Chapter Outline
- Describe uniform circular motion.
- Explain non-uniform circular motion.
- Calculate angular acceleration of an object.
- Observe the link between linear and angular acceleration.
- Observe the kinematics of rotational motion.
- Derive rotational kinematic equations.
- Evaluate problem solving strategies for rotational kinematics.

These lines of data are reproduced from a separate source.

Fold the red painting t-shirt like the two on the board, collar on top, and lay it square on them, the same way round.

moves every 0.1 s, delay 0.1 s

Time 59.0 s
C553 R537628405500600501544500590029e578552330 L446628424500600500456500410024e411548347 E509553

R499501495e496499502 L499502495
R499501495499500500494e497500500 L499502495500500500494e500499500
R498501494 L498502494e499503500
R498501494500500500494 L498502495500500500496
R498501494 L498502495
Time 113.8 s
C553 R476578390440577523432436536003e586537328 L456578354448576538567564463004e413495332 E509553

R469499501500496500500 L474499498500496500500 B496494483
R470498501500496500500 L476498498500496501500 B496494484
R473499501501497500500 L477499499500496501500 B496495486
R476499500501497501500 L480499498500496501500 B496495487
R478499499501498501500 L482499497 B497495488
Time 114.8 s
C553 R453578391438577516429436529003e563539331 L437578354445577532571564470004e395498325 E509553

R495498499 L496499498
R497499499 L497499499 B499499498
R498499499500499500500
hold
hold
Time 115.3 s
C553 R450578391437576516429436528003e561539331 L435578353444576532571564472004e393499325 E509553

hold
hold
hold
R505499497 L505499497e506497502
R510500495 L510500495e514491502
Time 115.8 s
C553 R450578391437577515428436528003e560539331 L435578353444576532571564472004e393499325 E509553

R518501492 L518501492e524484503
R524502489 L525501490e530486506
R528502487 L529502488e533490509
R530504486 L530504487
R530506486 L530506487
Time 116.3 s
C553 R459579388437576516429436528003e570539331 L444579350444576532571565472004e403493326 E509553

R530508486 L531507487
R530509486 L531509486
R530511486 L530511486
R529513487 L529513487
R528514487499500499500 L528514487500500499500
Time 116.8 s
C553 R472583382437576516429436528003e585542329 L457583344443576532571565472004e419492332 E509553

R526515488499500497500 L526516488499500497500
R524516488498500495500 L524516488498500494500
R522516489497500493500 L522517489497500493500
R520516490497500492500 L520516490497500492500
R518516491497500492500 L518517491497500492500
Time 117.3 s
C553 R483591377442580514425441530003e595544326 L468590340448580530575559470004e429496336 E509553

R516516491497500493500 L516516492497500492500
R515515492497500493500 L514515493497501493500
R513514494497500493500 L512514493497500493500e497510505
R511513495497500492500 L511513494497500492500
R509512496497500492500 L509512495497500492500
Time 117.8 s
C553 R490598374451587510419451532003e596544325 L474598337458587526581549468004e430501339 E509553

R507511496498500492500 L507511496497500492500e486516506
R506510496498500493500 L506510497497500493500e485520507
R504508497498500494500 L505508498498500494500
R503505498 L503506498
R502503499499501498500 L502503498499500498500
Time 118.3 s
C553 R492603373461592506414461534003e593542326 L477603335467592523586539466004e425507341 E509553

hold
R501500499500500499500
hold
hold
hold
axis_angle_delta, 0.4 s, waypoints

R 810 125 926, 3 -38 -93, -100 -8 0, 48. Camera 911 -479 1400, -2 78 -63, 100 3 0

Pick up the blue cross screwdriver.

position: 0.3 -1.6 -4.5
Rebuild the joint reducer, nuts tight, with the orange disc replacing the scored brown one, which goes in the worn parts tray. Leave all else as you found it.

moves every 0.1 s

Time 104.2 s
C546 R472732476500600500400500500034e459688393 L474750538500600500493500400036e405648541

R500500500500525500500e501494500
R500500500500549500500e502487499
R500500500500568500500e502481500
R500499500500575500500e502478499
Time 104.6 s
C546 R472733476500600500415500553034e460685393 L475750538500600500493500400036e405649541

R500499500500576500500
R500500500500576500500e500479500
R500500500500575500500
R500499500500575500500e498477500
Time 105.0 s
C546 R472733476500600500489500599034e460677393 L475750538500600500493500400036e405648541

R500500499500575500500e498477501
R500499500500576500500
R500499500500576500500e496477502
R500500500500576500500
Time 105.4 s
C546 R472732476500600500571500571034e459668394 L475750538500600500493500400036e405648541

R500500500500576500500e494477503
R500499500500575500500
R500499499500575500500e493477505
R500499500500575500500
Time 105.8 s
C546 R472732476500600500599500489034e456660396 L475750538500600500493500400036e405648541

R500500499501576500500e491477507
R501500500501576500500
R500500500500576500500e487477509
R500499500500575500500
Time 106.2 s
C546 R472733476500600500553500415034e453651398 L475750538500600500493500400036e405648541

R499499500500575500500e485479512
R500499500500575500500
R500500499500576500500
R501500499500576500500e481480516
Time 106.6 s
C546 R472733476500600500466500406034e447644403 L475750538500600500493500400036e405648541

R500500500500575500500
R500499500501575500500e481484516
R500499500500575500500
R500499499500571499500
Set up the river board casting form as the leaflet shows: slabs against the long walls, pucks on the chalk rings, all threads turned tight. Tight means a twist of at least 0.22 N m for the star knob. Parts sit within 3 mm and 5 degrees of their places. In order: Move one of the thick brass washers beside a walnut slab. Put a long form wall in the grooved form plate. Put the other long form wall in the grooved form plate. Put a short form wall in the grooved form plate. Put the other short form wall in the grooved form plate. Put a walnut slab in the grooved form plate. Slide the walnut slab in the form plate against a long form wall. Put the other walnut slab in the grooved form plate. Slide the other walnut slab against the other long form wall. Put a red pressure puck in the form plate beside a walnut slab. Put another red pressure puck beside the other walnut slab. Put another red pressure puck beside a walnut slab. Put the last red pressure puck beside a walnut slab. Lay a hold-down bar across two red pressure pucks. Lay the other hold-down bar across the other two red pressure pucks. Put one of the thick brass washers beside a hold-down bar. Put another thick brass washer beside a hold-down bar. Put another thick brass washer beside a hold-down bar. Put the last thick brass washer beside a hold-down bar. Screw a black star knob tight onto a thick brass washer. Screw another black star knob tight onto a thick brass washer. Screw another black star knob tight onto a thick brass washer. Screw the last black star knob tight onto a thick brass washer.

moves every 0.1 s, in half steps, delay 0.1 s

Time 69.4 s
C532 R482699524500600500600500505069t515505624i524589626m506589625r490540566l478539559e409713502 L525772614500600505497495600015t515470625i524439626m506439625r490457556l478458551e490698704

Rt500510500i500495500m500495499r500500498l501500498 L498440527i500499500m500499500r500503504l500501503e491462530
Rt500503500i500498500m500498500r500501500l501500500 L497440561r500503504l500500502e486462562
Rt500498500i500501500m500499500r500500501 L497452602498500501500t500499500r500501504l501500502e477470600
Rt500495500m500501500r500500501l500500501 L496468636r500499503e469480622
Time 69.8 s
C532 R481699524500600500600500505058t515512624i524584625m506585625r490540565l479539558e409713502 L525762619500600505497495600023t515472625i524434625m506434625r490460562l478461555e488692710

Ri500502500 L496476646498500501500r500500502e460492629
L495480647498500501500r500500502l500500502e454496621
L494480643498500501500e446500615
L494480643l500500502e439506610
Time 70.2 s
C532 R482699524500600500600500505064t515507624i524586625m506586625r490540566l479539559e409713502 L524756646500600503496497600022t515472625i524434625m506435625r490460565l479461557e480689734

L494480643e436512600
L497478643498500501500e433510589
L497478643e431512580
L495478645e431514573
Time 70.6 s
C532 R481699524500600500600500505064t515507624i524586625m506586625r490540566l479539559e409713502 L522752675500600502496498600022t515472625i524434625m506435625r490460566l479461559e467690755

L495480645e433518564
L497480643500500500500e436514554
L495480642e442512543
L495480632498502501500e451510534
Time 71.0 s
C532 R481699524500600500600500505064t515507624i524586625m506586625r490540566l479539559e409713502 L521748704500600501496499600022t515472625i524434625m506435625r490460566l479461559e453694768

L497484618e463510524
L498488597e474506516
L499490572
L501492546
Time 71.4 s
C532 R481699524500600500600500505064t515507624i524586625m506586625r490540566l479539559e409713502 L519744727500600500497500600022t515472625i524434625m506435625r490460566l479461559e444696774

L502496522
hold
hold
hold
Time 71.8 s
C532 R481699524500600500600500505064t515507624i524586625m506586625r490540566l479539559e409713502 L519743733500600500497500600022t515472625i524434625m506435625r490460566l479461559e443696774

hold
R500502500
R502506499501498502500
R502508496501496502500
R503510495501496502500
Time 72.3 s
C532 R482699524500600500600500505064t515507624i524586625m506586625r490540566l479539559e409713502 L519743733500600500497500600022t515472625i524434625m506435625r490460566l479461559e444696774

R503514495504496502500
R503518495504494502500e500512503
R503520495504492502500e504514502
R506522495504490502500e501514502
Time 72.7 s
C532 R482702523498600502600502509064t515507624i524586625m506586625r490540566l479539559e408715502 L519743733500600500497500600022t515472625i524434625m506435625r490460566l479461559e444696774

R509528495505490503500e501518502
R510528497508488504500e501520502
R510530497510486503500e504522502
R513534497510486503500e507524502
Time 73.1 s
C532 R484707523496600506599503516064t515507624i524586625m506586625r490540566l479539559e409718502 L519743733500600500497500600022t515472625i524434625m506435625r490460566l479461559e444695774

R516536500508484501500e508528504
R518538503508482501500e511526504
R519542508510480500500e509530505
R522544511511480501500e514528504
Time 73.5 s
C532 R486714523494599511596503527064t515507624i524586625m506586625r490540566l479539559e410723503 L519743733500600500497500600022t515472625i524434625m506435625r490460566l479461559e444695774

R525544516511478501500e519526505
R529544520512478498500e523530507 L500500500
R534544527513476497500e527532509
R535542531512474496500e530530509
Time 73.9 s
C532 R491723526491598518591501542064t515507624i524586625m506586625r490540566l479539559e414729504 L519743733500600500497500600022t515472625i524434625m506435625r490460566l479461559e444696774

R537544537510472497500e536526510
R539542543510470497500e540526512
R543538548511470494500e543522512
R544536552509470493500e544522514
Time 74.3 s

- Understand the relationship between force, mass and acceleration.
- Study the turning effect of force.
- Study the analogy between force and torque, mass and moment of inertia, and linear acceleration and angular acceleration.
- Derive the equation for rotational work.
- Calculate rotational kinetic energy.
- Demonstrate the Law of Conservation of Energy.
- Understand the analogy between angular momentum and linear momentum.
- Observe the relationship between torque and angular momentum.
- Apply the law of conservation of angular momentum.
- Observe collisions of extended bodies in two dimensions.
- Examine collision at the point of percussion.
- Describe the right-hand rule to find the direction of angular velocity, momentum, and torque.
- Explain the gyroscopic effect.
- Study how Earth acts like a gigantic gyroscope.
Why do tornadoes spin at all? And why do tornados spin so rapidly? The answer is that air masses that produce tornadoes are themselves rotating, and when the radii of the air masses decrease, their rate of rotation increases. An ice skater increases her spin in an exactly analogous manner as seen in Figure 10.2. The skater starts her rotation with outstretched limbs and increases her spin by pulling them in toward her body. The same physics describes the exhilarating spin of a skater and the wrenching force of a tornado.
Clearly, force, energy, and power are associated with rotational motion. These and other aspects of rotational motion are covered in this chapter. We shall see that all important aspects of rotational motion either have already been defined for linear motion or have exact analogs in linear motion. First, we look at angular acceleration—the rotational analog of linear acceleration.